I'd like to increase the performance of a specific usage of list and map, where the number of items has a hard limit in the order of 100000. The STL default allocator obviously isn't the best choice in this situation, since cleaning up all the thousands of small objects takes a very long time (>10sec!). Not to mention all the other potential issues.

So obviously to improve this I can preallocate the correct amount of memory to contain all of the list/map nodes. So far I've been able to implement a working version of the default allocator (by deriving from std::allocator_traits), that uses alloc/free for each node. But I'm struggling to find out how to modify this to allow for the "stateful" use of, for example, my very simple stack:

using namespace std;
class MemPoolStack
{
public:
    size_t Size;
    size_t Mult;
    size_t Total;
    size_t Top;
    size_t Last;
    unique_ptr<byte[]> Data;
    unique_ptr<size_t[]> Nexts;

    MemPoolStack(size_t size, size_t mult) :
        Size(size),
        Mult(mult),
        Total(size * mult),
        Top(0),
        Last(0),
        Data(new byte[Total]),
        Nexts(new size_t[Size])
    {
    }
    size_t& Next(size_t i)
    {
        return *(Nexts.get() + i);
    }
    void* Pop()
    {
        byte* p = nullptr;
        if(Top<Size)
        {
            p = Data.get() + (Top * Mult);
            bool last = (Top==Last);
            size_t next = last ? Top+1 : Next(Top);
            if(last) Next(Top) = next;
            Top = next;
            if(Top>Last) Last=Top;
        }
        else
        {
            p = nullptr;
        }
        return p;
    }
    bool Push(void* p)
    {
        ptrdiff_t diff = (byte*)p - Data.get();
        size_t index = ((size_t)diff / Mult);
        if(diff>=0 && index<Size)
        {
            Next(index) = Top;
            Top = index;
            return true;
        }
        return false;
    }
};

template <class T> struct MemPool
{
    typedef T value_type;
    MemPool() throw() {}
    template <class U> MemPool (const MemPool<U>&) throw() {}
    template <class U> struct rebind { typedef MemPool<U> other; }; //off-topic: why doesn't allocator_traits define this?
    T* allocate (size_t n) 
    {
        return static_cast<T*>(malloc(n*sizeof(T))); 
    }
    void deallocate (T* p, size_t n) 
    { 
        free(p); 
    }
};

template <class T, class U>
bool operator== (const MemPool<T>&, const MemPool<U>&) throw()
{return true;}

template <class T, class U>
bool operator!= (const MemPool<T>&, const MemPool<U>&) throw()
{return false;}

And I'm instantiating my list and map like this:

list<TKey, MemPool<TKey>> Keys;
map<TKey, MapType, less<TKey>, MemPool<MapType>> Map;

The MemPoolStack itself isn't really the issue here, it probably has bugs but it's just for example purposes.

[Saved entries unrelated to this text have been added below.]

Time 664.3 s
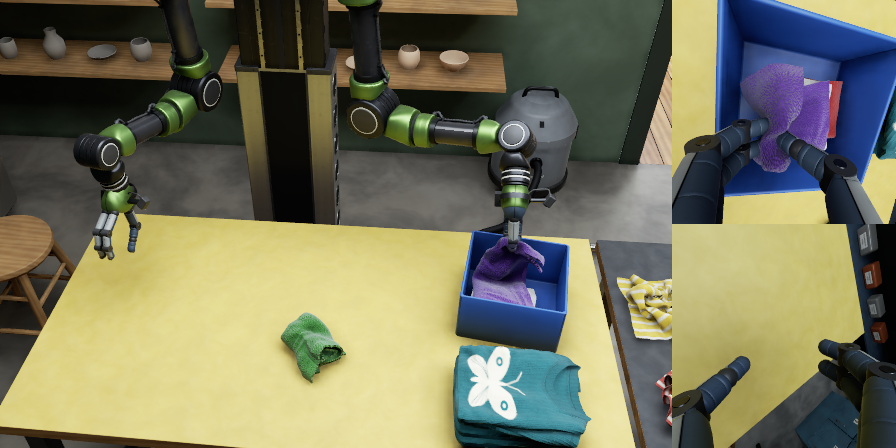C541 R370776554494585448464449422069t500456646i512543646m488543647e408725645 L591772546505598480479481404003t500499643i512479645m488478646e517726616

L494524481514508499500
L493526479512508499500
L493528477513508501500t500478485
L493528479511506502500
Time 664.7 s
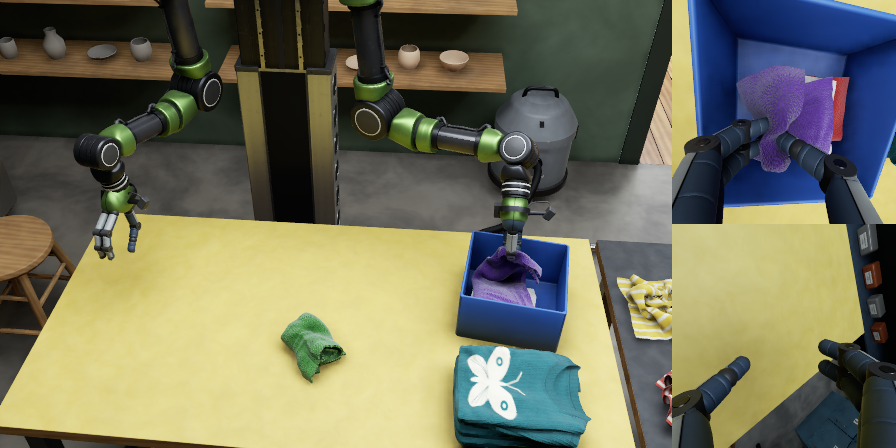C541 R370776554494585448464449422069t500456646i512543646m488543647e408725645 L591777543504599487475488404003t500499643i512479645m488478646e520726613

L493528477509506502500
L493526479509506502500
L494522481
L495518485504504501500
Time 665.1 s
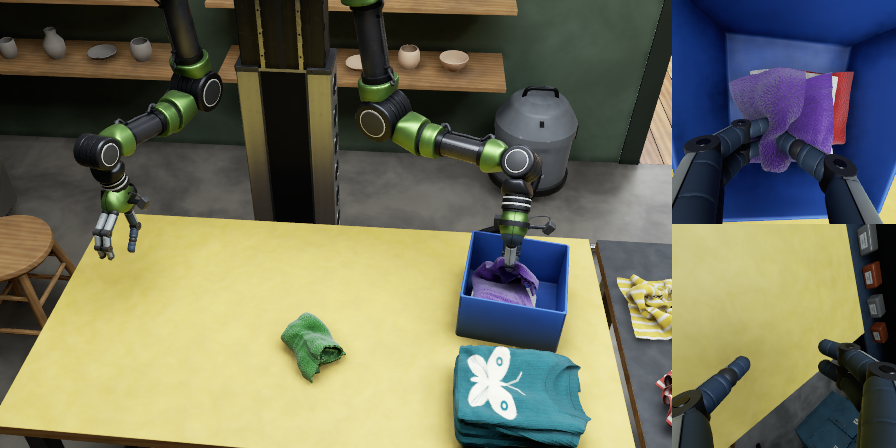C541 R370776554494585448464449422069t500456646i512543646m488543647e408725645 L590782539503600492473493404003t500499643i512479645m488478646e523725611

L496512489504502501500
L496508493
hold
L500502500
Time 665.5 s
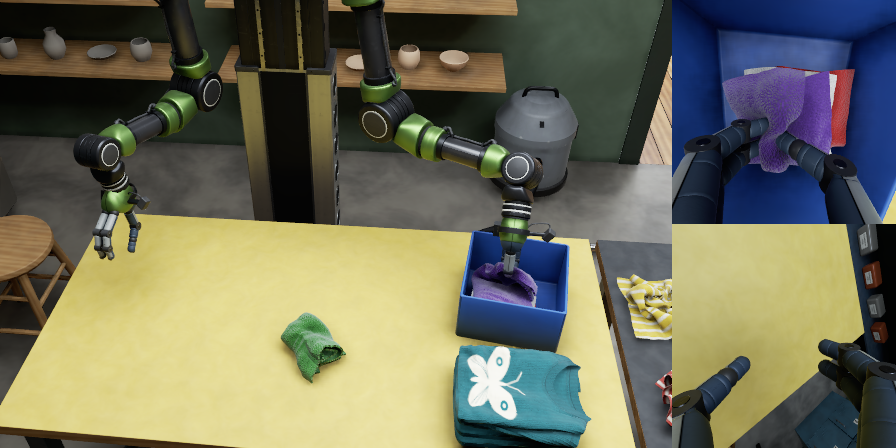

The point is that the MemPoolStack class stores a unique_ptr to the preallocated memory, and some other member variables.

The problem there is that I need to have some reference to my MemPoolStack in the MemPool class, so that all the different ways that a Visual C++11 map or list can construct my allocator all end up with one MemPoolStack instance per list or map. Then I could use MemPoolStack::Pop() in MemPool::allocate(), and MemPoolStack::Push() in MemPool::deallocate().

I also need a way to initially construct my allocator, specifying the size. I tried putting a shared_ptr<MemPoolStack> in MemPool but it ended up getting lost when the list decided to call the allocator's default constructor...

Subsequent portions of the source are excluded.